On Thu, Mar 24 2022, Johannes Schindelin wrote:

> Hi Ævar,
>
> On Wed, 23 Mar 2022, Ævar Arnfjörð Bjarmason wrote:
>
>> Change the "--immediate" option so that it emits valid TAP on
>> failure. Before this it would omit the required plan at the end,
>> e.g. under SANITIZE=leak we'd show a "No plan found in TAP output"
>> error from "prove":
>>
>>     $ prove t0006-date.sh ::  --immediate
>>     t0006-date.sh .. Dubious, test returned 1 (wstat 256, 0x100)
>>     Failed 1/22 subtests
>>
>>     Test Summary Report
>>     -------------------
>>     t0006-date.sh (Wstat: 256 Tests: 22 Failed: 1)
>>       Failed test:  22
>>       Non-zero exit status: 1
>>       Parse errors: No plan found in TAP output
>>     Files=1, Tests=22,  0 wallclock secs ( 0.02 usr  0.01 sys +  0.18 cusr  0.06 csys =  0.27 CPU)
>>     Result: FAIL
>>
>> Now we'll emit output that doesn't result in TAP parsing failures:
>>
>>     $ prove t0006-date.sh ::  --immediate
>>     t0006-date.sh .. Dubious, test returned 1 (wstat 256, 0x100)
>>     Failed 1/22 subtests
>>
>>     Test Summary Report
>>     -------------------
>>     t0006-date.sh (Wstat: 256 Tests: 22 Failed: 1)
>>       Failed test:  22
>>       Non-zero exit status: 1
>>     Files=1, Tests=22,  0 wallclock secs ( 0.02 usr  0.00 sys +  0.19 cusr  0.05 csys =  0.26 CPU)
>>     Result: FAIL
>
> The commit message is strong on the what, very strong in giving verbose
> output that might or might not clarify the intention, and a little weak in
> the why and the greater context.

I thought "so that it emits valid TAP" was sufficiently
self-explaining. I.e. we emit this machine-readable format, but in this
edge case our output is invalid TAP, now it's valid.

Re the verbose output: The last time I submitted patch for tweaking the
TAP output I got the feedback (from Junio in
https://lore.kernel.org/git/xmqq7dad10oy.fsf@gitster.g/) that a more
explicit example was wanted. So I included it this time around.

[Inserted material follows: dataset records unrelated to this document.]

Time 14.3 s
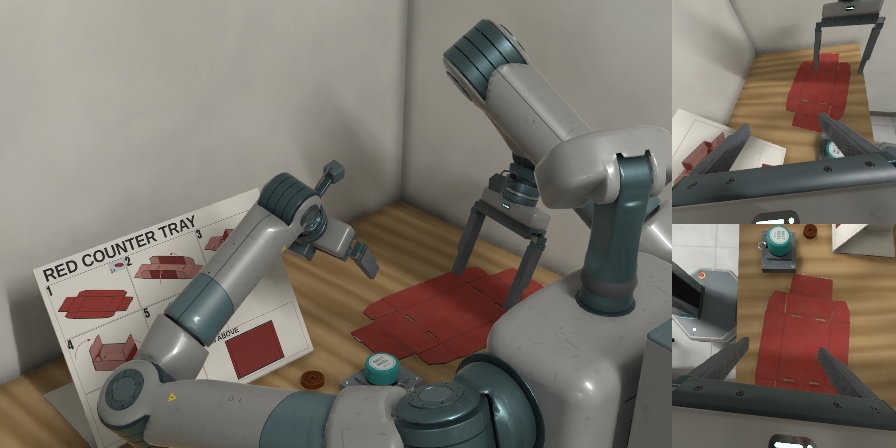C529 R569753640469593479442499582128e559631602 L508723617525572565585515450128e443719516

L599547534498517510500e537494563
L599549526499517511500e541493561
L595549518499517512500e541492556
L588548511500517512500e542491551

> In the broader story arc, I wonder why we're even bothering with TAP
> anymore because it seems that the world has moved on to more powerful file
> formats to represent test output, such as JUnit XML, that can be parsed,
> rendered and analyzed by powerful special-purpose applications.

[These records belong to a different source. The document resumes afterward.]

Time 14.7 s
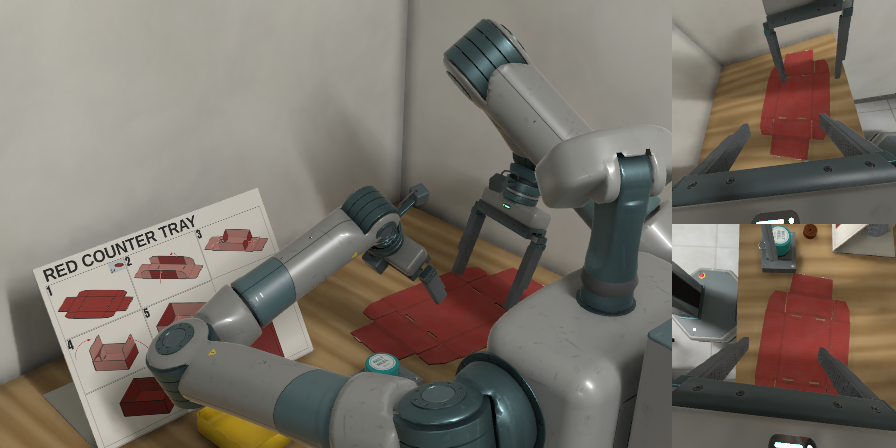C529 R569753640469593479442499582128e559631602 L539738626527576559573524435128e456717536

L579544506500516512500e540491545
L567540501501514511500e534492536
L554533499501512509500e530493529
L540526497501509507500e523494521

[I guess that warrants a $subject change]

A few things, grouped by heading:

== It "can be parsed"

First, the "[TAP ]can['t] be parsed" part of that is wrong.

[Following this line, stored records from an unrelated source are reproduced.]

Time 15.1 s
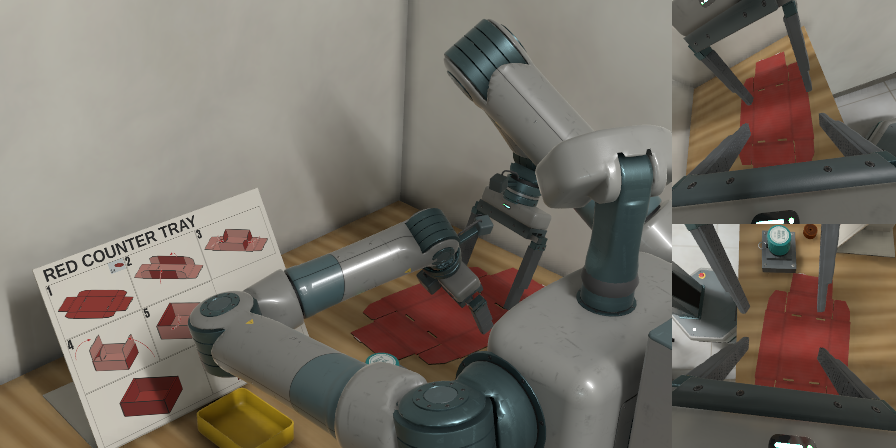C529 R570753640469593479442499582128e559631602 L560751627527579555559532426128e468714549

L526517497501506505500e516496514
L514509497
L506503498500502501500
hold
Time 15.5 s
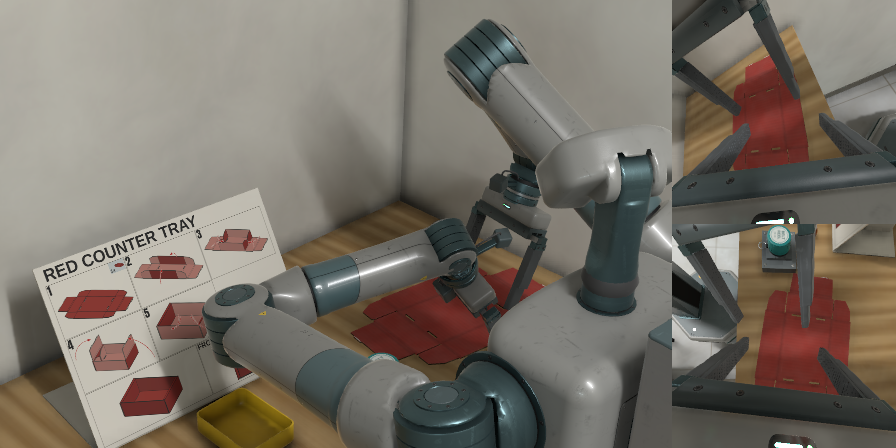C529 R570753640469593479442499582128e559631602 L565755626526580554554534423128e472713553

As your own CI patch series[1] shows we currently parse the entire TAP
output of our test suite on every CI run. Otherwise prove(1) couldn't
have come up with this (quoting from your [1]):

	Test Summary Report
	-------------------
	t1092-sparse-checkout-compatibility.sh           (Wstat: 256 Tests: 53 Failed: 1)
	  Failed test:  49
	  Non-zero exit status: 1
	t3701-add-interactive.sh                         (Wstat: 0 Tests: 71 Failed: 0)
	  TODO passed:   45, 47

That's the result of a compliant TAP parser parsing all of our test
output, which has worked for all our tests (sans edge cases like the one
being fixed here) for a long time.

Let's not go into how you don't like that summary output, that's not the
point.

That's a UX layer presenting something from the fully parsed output, the
point is that it *is* not only parsable, but it's currently *being
parsed* by our toolchain on every CI run.

== Human readable

Unless you're expecting us to eyeball something like this verbose XML on
ad-hoc runs like:

	$ ./t0013-sha1dc.sh --write-junit-xml --tee
	ok 1 - test-sha1 detects shattered pdf
	# passed all 1 test(s)
	1..1

Which for JUnit is:

	$ cat out/TEST-t0013-sha1dc.xml 
	<testsuites>
	  <testsuite name="t0013-sha1dc" timestamp="2022-03-24T14:20:27" time="0.065762">
	    <testcase name="t0013.1 test-sha1 detects shattered pdf&#x0a;" classname="t0013" time="0.029818">
	    </testcase>
	  </testsuite>
	</testsuites>

You're going to end up with 2 output formats, a human readable one and
some secondary also-machine-readable output.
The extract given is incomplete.